Okay, here goes.  In the USA, NASA and the FAA have teamed up to deploy
the Aviation Safety Reporting System (ASRS), which is managed by folks at
NASA Ames Research Center, Moffet Field, CA.  I believe the original
poster misunderstood the intent and operation of the ASRS, so I will try
to fill in some details.  Anyone from the ASRS Office at Ames is free
to jump in and correct any mistakes I make.

The ASRS collects incident and accident reports for all aviation-related
activities, including flight, air traffic control, and maintenance.  The
way it works is that whenever an individual is involved in an incident,
he or she is encouraged to submit an ASRS report describing what happended,
why they think it happended, and what should be done to correct the problem
so it doesn't happen again.  The fact that a report is submitted (receipts
are kept for proof) is accepted by the FAA as a sheild from legal
retribution except in cases of gross misconduct or criminal intent.  There
is no anonymity, per se, in the filing of the report.

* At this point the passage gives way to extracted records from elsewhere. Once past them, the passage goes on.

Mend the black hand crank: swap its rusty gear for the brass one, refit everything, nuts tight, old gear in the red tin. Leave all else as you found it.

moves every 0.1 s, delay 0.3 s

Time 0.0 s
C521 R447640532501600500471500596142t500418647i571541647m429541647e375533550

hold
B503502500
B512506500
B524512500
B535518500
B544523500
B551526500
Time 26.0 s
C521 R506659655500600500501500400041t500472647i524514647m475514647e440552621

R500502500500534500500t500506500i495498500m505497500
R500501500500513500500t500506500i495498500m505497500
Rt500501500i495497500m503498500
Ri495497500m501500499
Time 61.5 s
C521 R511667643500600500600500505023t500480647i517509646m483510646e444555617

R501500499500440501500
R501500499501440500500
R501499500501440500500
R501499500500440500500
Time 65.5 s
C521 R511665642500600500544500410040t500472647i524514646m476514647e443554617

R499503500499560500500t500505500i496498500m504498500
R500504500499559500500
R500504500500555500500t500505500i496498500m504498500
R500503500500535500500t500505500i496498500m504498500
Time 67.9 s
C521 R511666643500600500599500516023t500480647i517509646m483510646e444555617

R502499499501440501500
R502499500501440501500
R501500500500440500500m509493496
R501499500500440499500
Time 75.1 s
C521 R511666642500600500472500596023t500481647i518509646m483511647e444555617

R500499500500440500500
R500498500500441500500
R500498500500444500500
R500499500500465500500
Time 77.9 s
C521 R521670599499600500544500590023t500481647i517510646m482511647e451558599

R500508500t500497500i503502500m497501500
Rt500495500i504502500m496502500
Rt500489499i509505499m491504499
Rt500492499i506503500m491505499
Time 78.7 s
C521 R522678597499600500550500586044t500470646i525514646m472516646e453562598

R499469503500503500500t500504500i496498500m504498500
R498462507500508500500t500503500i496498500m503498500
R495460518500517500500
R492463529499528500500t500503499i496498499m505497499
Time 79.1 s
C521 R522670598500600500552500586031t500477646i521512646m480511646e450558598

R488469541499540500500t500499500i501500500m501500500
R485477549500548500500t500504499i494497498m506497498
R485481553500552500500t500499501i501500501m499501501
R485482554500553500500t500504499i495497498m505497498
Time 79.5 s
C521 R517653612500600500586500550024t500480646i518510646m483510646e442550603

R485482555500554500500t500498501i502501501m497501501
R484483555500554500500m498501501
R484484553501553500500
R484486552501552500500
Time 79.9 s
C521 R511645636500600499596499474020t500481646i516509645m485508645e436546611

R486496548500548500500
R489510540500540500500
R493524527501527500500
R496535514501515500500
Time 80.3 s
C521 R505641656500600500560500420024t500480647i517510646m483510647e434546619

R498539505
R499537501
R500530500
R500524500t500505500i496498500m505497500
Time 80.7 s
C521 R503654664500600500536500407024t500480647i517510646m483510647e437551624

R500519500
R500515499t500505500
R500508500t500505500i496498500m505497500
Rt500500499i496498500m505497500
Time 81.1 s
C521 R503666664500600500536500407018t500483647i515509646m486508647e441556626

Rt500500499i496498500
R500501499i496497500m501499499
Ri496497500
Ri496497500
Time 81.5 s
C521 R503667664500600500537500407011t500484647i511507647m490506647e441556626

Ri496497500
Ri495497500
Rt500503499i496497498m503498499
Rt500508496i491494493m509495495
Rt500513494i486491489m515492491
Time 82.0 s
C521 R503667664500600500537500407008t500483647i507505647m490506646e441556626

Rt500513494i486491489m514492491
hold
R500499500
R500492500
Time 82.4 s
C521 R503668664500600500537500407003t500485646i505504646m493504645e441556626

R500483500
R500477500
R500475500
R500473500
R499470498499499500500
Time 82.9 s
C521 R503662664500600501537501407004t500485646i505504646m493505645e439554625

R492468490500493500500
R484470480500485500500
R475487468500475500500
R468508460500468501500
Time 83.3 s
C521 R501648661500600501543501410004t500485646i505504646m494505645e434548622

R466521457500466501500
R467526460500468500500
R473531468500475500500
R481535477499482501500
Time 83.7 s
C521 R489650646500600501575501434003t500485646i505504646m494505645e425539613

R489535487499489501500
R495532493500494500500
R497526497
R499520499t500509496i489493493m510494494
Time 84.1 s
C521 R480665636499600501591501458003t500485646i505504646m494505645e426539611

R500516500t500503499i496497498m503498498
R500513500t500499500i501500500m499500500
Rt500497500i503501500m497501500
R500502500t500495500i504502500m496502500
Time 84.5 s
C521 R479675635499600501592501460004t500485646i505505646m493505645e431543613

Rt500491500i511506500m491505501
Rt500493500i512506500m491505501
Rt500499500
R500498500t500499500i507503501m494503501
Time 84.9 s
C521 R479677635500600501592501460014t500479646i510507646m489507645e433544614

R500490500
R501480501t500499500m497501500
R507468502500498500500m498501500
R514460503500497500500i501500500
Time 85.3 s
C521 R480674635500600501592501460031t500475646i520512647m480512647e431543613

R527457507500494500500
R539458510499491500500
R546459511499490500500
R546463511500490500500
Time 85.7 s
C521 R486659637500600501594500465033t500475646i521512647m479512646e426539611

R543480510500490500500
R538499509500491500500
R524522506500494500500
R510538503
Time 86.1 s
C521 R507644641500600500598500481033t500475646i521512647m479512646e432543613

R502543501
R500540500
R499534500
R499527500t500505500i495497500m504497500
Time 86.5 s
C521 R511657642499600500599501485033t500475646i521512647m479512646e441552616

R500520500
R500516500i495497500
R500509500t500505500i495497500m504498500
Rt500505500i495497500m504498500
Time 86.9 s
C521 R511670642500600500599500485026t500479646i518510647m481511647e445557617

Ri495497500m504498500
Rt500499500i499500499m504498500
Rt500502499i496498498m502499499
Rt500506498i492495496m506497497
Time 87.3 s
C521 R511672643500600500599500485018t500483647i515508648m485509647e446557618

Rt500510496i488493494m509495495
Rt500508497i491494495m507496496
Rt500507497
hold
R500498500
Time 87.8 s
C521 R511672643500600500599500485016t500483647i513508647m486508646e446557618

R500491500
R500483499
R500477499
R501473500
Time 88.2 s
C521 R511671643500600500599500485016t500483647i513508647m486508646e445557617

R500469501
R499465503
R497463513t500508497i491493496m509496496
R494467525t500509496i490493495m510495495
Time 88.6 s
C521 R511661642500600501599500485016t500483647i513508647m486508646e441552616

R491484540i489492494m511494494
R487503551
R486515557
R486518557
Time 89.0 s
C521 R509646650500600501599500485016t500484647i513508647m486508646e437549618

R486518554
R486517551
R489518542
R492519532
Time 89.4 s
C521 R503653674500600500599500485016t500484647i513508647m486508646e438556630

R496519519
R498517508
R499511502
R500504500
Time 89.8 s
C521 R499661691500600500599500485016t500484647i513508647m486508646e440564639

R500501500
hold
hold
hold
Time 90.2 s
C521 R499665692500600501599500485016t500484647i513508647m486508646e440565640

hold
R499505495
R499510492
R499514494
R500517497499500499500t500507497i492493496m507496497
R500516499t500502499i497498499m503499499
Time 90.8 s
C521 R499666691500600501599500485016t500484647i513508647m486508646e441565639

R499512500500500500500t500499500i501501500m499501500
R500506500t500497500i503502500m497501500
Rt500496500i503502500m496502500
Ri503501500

When the reports are collected and entered into the ASRS database, they
have keywords identified to allow easier searches on related topics.  At
this time, they are also "de-identified."  This may be what the original
poster misunderstood as a guarantee of anonymity.  During de-identification,
all references that would lead a later reader of the report to be able to
identify the exact person, place, and aircraft (by N-number) involved are
removed and replaced by generic terms.  This protects filers from, say,
unscrupulous company or government people that seek to harrass them later
for possibly unrelated reasons.

Now, for the good part.  This database, which is HUGE, is publicly
"accessible."  However, the access is controlled, and database search
requests must be submitted to and approved by the ASRS office.  This
helps to prevent frivolous or duplicative use, which could rack up *very*
large costs *quickly* due to the sheer size of the database.  The actual
searches are performed by Battelle, Inc. under contract to NASA Ames.
The Ames (NASA) person to call for more information about the ASRS is
Vince Mellone at (415) 969-3969 or (415) 604-6467.  The database search
requests are actually sent to:

     Battelle ASRS Office
     625 Ellis Street, Suite 305
     Mountain View, CA  94043

If you have never used the ASRS before, I suggest you give Vince a call
first to find out what information you need to provide in your search
request so the Battelle people can help you find what you're actually
looking for.

Note that the ASRS database is NOT "on-line" such that anyone could just
dial in and peruse it at their leisure.  So, this may not suffice for
what the original poster had in mind.  However, I would venture to guess
that any database with enough information in it to provide a reasonable
basis for design would end up being so large that access MUST be controlled
somehow.  I think the ASRS is a good compromise.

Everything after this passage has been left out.